«Nous étions tous estomaqués», témoigne Alexandre Grouzdev, le directeur de la réserve naturelle de l'île Wrangel, dans l'Extrême-Orient russe, où a eu lieu cet automne cette rencontre, «unique» selon lui.
Les ours polaires s'étaient rassemblés au bord de l'eau pour dépecer la carcasse d'une baleine échouée sur la rive. Le large groupe comprenait de nombreuses familles, dont deux mères suivies chacune par quatre oursons, une vision peu fréquente, explique M. Grouzdev à l'AFP.

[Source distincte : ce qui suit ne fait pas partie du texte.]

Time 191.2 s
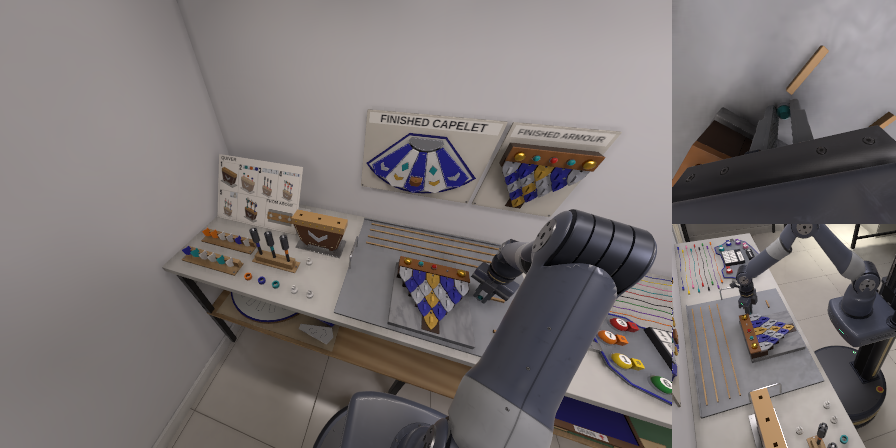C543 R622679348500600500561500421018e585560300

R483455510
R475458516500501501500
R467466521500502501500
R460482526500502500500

Si un tel spectacle peut fasciner les touristes, pour les scientifiques il illustre les conséquences du réchauffement, qui transforme l'habitat naturel des animaux, accroît la concurrence pour la nourriture et les rapproche des zones habitées. Le changement climatique provoque la fonte des glaces plus tôt dans l'année et pousse les populations d'ours polaires de l'Arctique à passer plus de temps sur la terre ferme et à se rapprocher dangereusement des villages.

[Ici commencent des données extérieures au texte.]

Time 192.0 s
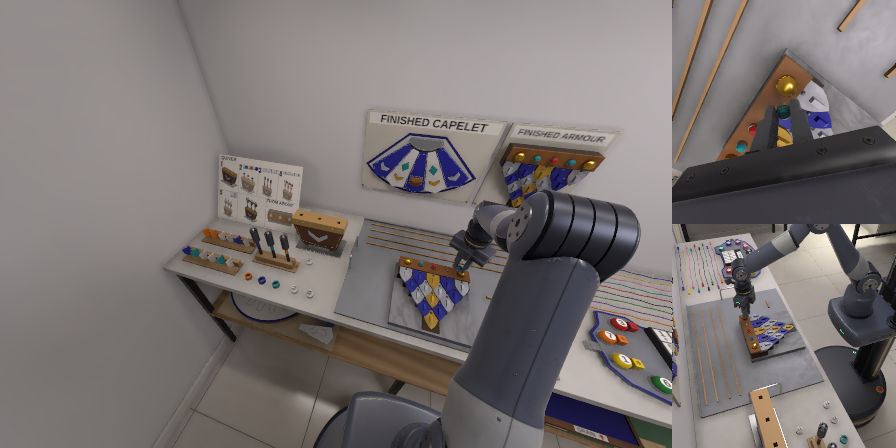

L'île Wrangel, située dans la mer des Tchouktches dans le nord-est de la Sibérie, est traditionnellement l'endroit où les ours polaires se reposent entre août et novembre, après la fonte des glaces et avant de pouvoir repartir à la chasse aux phoques. Elle est également considérée comme la principale zone de tout l'Arctique où ils donnent naissance à leurs petits.
Moins de proies
«Une baleine représente un véritable cadeau pour eux: plusieurs dizaines de tonnes» de nourriture, soit assez pour plusieurs mois, explique M. Grouzdev.
Les ours polaires sont de plus en plus nombreux à se rendre sur l'île Wrangel et ils y passent aujourd'hui en moyenne un mois de plus qu'il y a 20 ans en raison de la fonte des glaces, selon Eric Regehr, spécialiste de l'Université de Washington.
Cet automne, les observateurs en ont recensé 589, un nombre «anormalement élevé» et plus du double des estimations précédentes, s'inquiète M. Regehr.
Selon lui, la population d'ours polaires de la mer des Tchouktches, partagée entre la Russie et les Etats-Unis, reste «en bonne santé».
Mais cela pourrait changer si le temps passé sur la terme ferme continue de s'allonger: car malgré l'existence de quelques sources de nourriture comme les boeufs musqués, les rongeurs ou même l'herbe, rien ne remplacera les apports en énergie de la chasse au phoque, essentielle pour la survie des ours polaires.
«La question est de savoir à partir de quand la population va commencer à ressentir les effets négatifs» du temps de plus en plus long passé sur la terre ferme, relève le scientifique. «Nous n'avons pas la réponse, mais ce seuil sera atteint» à un moment donné.
Un ours à la fenêtre
«Ce sont des animaux ingénieux et capables de s'adapter, mais le nombre d'ours polaires que nous avons aujourd'hui dans l'Arctique ne peut absolument pas être maintenu sur terre», avertit M. Regehr, car ils sont alors trop concentrés sur un espace restreint et aux ressources limitées en nourriture.
Selon le scientifique, la vision de 200 ours polaires agglutinés autour d'une carcasse de baleine est le signe de ce que nous réserve le futur: plus d'ours passant moins de temps dans la mer. Avec moins de proies marines à la clef.
De cette situation résulte un conflit inévitable entre les ours polaires et les humains de la région.
Depuis mi-octobre, les ours polaires se rapprochent dangereusement du village de Ryrkaïpi, sur la terre ferme à 200 kilomètres de l'île Wrangel, à proximité d'un site où les morses aiment s'échouer.
Cette année, des centaines de morses sont morts en s'écrasant les uns sur les autres, il est possible qu'ils aient été dérangés par un prédateur, affirme Viktor Nikiforov, expert et coordinateur du centre russe des mammifères marins.
Certaines carcasses de morses ont flotté jusqu'au village et attiré des ours, dont l'un «a cassé la fenêtre d'une maison», raconte M. Nikiforov.
Le village de quelques 600 âmes a dû se mettre en alerte, interdisant aux enfants d'aller à l'école à pied et annulant certains événements publics.
Les habitants et les scientifiques ont ensuite utilisé des bulldozers pour éloigner les carcasses de morses du village.
«La concentration d'êtres humains et d'animaux dans la même zone augmente et il y a des conflits», résume M. Nikiforov.
«Nous ne pouvons pas stopper le changement climatique, mais nous pouvons (...) rendre la vie plus facile pour les ours polaires», en instaurant par exemple des patrouilles de surveillance et d'autres mesures de protection, souligne-t-il. «Avec les transformations que subit la nature, nous devons nous en soucier.»